These techniques identify and remove overlapping instances from the majority class to reduce class overlap.

RFCL - Random Forest Cleaning Rule

Uses Random Forest to identify and remove noisy majority class instances.

from fairsample import RFCL

sampler = RFCL(
    n_estimators=100,
    max_depth=None,
    random_state=42
)
X_resampled, y_resampled = sampler.fit_resample(X, y)

Parameters: - n_estimators: Number of trees (default: 100) - max_depth: Maximum tree depth (default: None) - random_state: Random seed

Best for: General-purpose overlap reduction, fast execution

NUS - Neighbourhood-based Under-Sampling

Removes majority instances based on local neighborhood analysis.

from fairsample import NUS

sampler = NUS(
    n_neighbors=5,
    threshold=0.5
)
X_resampled, y_resampled = sampler.fit_resample(X, y)

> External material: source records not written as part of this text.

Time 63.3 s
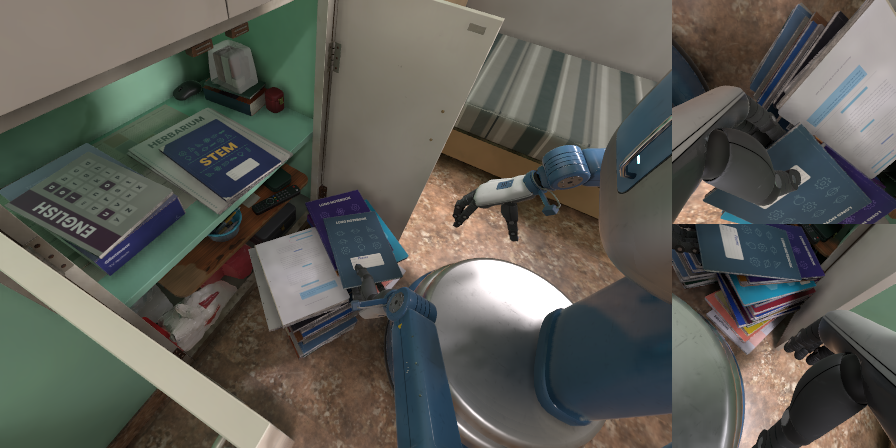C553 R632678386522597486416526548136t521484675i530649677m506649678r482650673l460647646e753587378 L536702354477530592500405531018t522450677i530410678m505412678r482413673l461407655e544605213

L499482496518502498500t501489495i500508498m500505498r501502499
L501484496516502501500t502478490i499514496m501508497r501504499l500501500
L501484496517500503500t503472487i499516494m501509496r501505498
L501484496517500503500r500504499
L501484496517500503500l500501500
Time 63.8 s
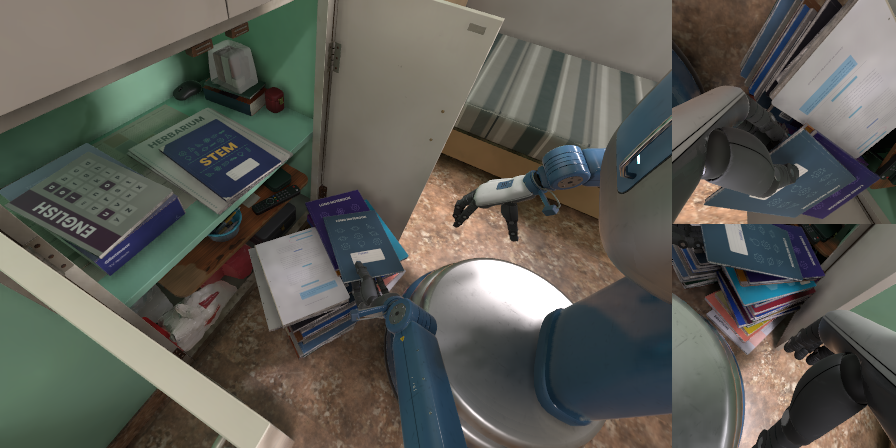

Parameters: - n_neighbors: Number of neighbors to consider (default: 5) - threshold: Decision threshold (default: 0.5)

Best for: Datasets with localized overlap regions

Recursively identifies and removes overlapping instances.

from fairsample import URNS

sampler = URNS(
    n_neighbors=5,
    max_iterations=10
)
X_resampled, y_resampled = sampler.fit_resample(X, y)

Parameters: - n_neighbors: Number of neighbors (default: 5) - max_iterations: Maximum recursion depth (default: 10)

Best for: Complex overlap patterns, willing to trade speed for quality

DeviOCSVM - One-Class SVM Method

Uses One-Class SVM to identify majority class outliers near the boundary.

from fairsample import DeviOCSVM

sampler = DeviOCSVM(
    nu=0.5,
    kernel='rbf',
    gamma='scale'
)
X_resampled, y_resampled = sampler.fit_resample(X, y)

Parameters: - nu: Upper bound on fraction of outliers (default: 0.5) - kernel: Kernel type (default: 'rbf') - gamma: Kernel coefficient (default: 'scale')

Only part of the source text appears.